Patterson v. Clark

96 Ga. 494 | Ga. | 1895

Lumpkin, Justice.

This was an equitable petition brought by Mrs. Mary A. Patterson against 'W. H. H. Clark. He filed an answer somewhat in the nature of a cross-bill, and upon the trial there was a finding in his favor for $594.75, the verdict also declaring that he was entitled, for the purpose of collecting this sum, to a first lien on certain land involved in the litigation.

1. The only legal question presented for our determination arose as follows: It appeared from the evidence that J. H. Patterson had borrowed from one Ilambright a sum of money for the purpose of paying off certain executions against Patterson, held by Bell Thompson, Baxter and others. Clark was security for Patterson in obtaining this loan, and there was sufficient evidence to warrant the jury in finding that there was an agreement between these parties that paying the holders of these executions with the funds thus raised should not operate to extinguish the executions, but that they should remain open against Patterson for the benefit of Clark, in order to indemnify him against loss by reason of the suretyship.

The court was requested to charge, that “if J. H. Patterson borrowed money from Hambright, with Clark as security, then the money would belong to Patterson and not to Clark; and when applied to Bell Thompson fi. fas. and the Baxter and other fi.fas., it was a payment and extinguishment of the fi. fas. so far as the complainant, Mary A. Patterson, was concerned.” The refusal of the court to give this request is assigned as error.

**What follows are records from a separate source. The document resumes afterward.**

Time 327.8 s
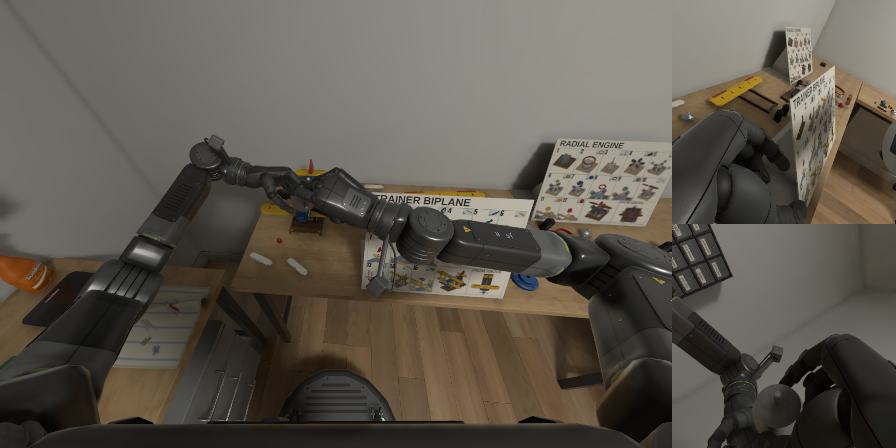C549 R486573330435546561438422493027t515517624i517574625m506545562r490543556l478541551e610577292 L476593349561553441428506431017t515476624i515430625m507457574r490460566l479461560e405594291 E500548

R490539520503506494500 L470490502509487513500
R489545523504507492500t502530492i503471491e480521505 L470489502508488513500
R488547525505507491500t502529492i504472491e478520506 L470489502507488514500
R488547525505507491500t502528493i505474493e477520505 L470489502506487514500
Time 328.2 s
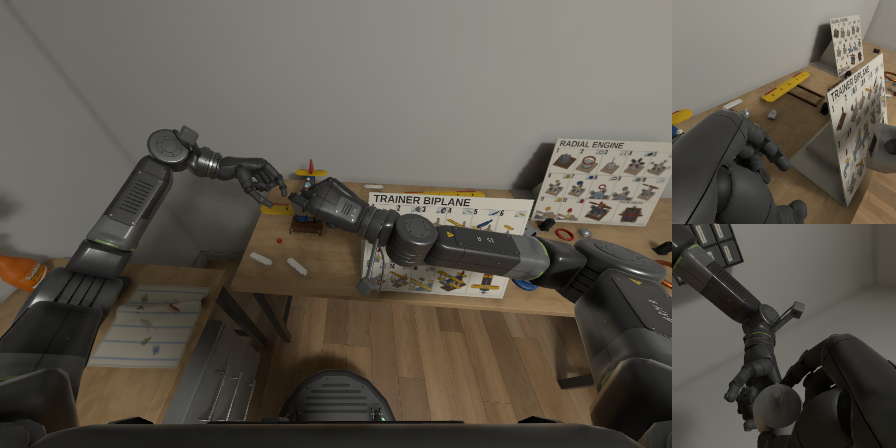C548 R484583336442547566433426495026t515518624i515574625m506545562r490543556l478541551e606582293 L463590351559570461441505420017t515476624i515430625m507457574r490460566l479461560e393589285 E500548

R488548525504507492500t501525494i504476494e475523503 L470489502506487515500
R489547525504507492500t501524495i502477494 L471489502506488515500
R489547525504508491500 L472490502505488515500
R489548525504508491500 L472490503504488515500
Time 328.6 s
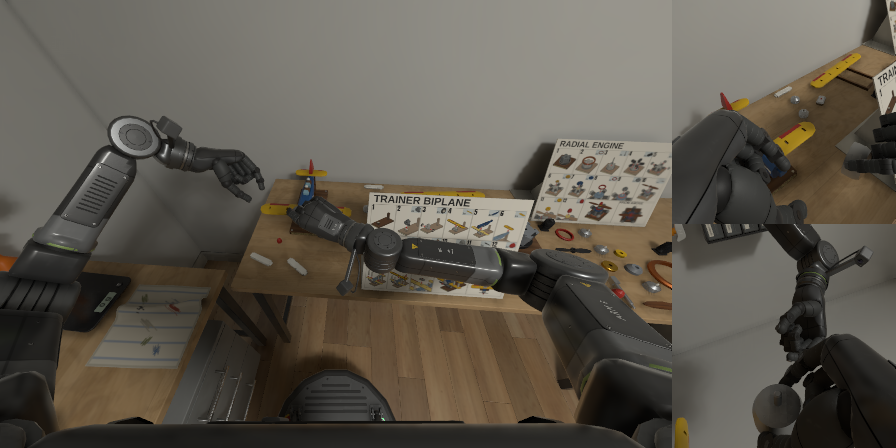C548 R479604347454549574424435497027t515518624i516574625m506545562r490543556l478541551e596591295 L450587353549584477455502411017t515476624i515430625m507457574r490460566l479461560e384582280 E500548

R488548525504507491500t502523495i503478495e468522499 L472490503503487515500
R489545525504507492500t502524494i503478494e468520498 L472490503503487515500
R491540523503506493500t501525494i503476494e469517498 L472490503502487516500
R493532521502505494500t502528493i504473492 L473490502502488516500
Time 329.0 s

Ordinarily, where a judgment debtor borrows money with which to pay off a judgment against him, and uses the money for this purpose, the judgment becomes satisfied and is no longer operative as a lien upon the debtor’s *496property. It often happens, however, that a judgment debtor agrees with one who lends him money for such a purpose, that the judgment and execution shall not be satisfied by payment to the holder thereof, but shall be transferred to the lender as secui’ity for the loan; and there can be no doubt that such an arrangement is strictly proper and legitimate. We see no reason why a similar arrangement may not be made for the protection of one who, by becoming surety for a debtor, aids the latter in procuring money with wdiich to pay a judgment creditor who is pressing for the collection of his money. Assuming that the jury found correctly as to the facts, this is precisely what was done in the present case. In the absence of any agreement or understanding upon the subject, it ivould doubtless be true that when Patterson paid his judgment creditors the amounts respectively due them, their executions would become satisfied; but if Patterson made an express contract with Clark, in order to induce him to become surety, that the executions should not become satisfied but should be held by Clark for his protection, what good reason in law or in morals can be suggested why this contract should not, inter partes, be enforced for the benefit of the surety? None occurs to us, and none was presented in the argument for the plaintiff' in error. We are therefore well satisfied that the court did not err in declining to give, without qualification, the charge requested.

2. Having thus disposed of the only legal question in the case, it only remains to be added that the evidence was sufficient to warrant the finding in Clark’s favor, with one exception, viz: the amount of the verdict was, through inadvertence or otherwise, too large. But this does not necessitate another trial, because, by appropriate direction, we have cured the error committed by the jury in this respect. Judgment affirmed, with direction.